Several of the genes of the MHC class II antigen presentation pathway (including the cell surface glycoproteins HLA-DP, -DQ and -DR, the accessory molecules HLADM and HLA-DO, and the invariant chain) are coordinately regulated in their transcription. Each of these genes shares certain conserved elements in the upstream promoter regions, called the "W" or "S," "X," and "Y" boxes. These elements share conserved sequences and spacing, suggesting that they represent the recognition sequences for DNA-binding proteins. Indeed, both the "S" and the "X" boxes have been shown to be occupied by the heterotrimeric RFX complex, made up of RFX5, RFX-AP, and RFX-ANK. The "X" box also contains a CREB binding site. The "Y" box is a CCAAT element, the binding site for the trimeric transcription factor NF-Y that is involved in the expression of many other genes.

The class II transactivator, CIITA, is a non-DNA binding transcription factor which is recruited to the MHC class II promoter through specific protein-protein interactions with RFX, NF-Y and CREB. Upon recruitment to the class II promoter, CIITA in turn recruits the coactivators p300/CBP, PCAF, BRG-1, and several components of the basal transcriptional apparatus to the TATA-less MHC class II promoter, resulting in transcription of the target genes.
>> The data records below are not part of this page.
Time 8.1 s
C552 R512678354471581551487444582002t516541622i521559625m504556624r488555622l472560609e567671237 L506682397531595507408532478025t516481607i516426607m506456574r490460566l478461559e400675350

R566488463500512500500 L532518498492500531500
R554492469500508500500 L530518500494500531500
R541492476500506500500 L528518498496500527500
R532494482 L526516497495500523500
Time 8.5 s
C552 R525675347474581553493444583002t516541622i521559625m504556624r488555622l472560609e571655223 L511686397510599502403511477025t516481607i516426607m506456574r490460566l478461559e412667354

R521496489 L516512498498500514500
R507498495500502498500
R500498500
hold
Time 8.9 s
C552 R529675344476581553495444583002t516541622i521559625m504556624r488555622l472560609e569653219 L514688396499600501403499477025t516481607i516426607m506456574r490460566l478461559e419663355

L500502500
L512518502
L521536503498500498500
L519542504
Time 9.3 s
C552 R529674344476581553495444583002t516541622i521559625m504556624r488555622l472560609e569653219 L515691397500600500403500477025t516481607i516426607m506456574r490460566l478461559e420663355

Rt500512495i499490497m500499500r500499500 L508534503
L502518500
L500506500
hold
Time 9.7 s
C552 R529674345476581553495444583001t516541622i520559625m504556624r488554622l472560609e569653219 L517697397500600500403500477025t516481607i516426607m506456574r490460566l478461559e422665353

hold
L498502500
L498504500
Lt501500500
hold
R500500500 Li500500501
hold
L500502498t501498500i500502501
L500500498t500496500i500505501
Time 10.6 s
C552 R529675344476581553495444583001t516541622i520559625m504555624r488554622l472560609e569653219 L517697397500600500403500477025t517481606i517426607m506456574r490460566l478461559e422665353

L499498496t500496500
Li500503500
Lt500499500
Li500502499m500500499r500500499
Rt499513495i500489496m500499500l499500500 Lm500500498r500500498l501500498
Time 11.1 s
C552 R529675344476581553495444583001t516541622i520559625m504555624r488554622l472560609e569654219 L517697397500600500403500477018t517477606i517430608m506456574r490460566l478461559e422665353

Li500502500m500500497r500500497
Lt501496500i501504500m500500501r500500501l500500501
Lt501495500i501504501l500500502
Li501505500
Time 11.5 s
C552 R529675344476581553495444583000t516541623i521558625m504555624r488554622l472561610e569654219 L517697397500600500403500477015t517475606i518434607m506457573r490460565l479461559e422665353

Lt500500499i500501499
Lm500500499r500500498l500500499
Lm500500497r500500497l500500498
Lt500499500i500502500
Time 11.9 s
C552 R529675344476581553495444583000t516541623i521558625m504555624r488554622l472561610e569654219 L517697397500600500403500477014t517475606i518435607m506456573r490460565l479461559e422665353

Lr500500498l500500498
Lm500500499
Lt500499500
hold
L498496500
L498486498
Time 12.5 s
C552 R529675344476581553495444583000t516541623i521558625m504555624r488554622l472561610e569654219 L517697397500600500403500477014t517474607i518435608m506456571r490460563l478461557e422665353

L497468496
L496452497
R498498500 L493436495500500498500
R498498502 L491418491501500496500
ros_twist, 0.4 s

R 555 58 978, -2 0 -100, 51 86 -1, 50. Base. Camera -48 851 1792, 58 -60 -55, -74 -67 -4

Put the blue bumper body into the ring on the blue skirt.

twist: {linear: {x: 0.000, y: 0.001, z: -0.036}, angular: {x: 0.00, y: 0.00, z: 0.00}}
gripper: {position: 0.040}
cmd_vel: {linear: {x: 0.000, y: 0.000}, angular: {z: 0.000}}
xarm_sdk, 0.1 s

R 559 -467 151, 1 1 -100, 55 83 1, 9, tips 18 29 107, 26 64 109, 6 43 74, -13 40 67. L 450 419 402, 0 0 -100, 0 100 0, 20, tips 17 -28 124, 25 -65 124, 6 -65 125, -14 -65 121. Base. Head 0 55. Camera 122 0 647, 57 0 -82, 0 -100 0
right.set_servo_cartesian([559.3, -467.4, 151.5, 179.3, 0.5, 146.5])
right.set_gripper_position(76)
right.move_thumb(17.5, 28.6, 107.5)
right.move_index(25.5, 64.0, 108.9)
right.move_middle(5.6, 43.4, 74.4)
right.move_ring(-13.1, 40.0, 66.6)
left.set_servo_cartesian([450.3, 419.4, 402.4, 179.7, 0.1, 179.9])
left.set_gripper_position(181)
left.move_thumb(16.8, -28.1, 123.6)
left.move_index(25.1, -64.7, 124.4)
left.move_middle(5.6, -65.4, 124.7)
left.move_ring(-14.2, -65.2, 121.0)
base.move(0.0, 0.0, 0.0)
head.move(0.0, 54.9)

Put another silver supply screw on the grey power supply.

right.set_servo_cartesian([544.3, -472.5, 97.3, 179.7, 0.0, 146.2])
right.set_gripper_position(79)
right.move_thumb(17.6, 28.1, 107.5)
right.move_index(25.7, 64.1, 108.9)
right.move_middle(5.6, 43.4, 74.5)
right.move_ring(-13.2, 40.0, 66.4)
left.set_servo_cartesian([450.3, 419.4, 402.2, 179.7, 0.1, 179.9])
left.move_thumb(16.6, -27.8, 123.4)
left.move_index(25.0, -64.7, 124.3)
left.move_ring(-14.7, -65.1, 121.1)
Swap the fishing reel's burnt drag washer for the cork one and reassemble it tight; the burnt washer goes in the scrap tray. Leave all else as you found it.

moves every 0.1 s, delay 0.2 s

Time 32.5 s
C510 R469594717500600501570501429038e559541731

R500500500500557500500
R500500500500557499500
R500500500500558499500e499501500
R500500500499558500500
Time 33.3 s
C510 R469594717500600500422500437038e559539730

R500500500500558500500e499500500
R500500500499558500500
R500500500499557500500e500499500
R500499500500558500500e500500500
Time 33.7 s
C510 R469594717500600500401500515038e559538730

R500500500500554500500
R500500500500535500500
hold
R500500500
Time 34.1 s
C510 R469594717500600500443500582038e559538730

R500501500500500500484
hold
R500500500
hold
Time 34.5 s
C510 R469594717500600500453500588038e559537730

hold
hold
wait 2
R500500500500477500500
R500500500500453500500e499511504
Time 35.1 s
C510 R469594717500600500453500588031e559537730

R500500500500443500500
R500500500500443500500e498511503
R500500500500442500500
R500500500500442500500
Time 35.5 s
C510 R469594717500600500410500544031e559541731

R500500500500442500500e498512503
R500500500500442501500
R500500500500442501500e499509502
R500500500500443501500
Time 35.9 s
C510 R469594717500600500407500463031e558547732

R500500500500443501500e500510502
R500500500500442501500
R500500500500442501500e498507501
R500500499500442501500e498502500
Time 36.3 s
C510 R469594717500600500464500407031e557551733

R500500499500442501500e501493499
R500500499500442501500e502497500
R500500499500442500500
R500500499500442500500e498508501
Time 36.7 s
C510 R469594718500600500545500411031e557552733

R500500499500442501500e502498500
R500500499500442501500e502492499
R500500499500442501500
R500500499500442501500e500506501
CIITA expression is required for the expression of the genes of the MHC class II antigen presentation pathway in most cell types. However, studies of the CIITA knockout mouse have found comparatively low levels of residual CIITA-independent MHC class II expression in some cell types, notably in the thymus, in dendritic cells of the lymph nodes and, to a much lesser extent, germinal center B cells. CIITA has also recently been shown to be involved in the maximal expression of MHC class I genes, particularly in response to IFN-y induction. While the DNAbinding components of the class II transcription complex are constitutively and ubiquitously expressed, the expression of CIITA itself is cell-type specific and tightly regulated. In B cells, macrophages and splenic dendritic cells, CIITA is necessary for MHC class II expression; in most other cell types, ectopic CIITA expression is also sufficient for class II transcription.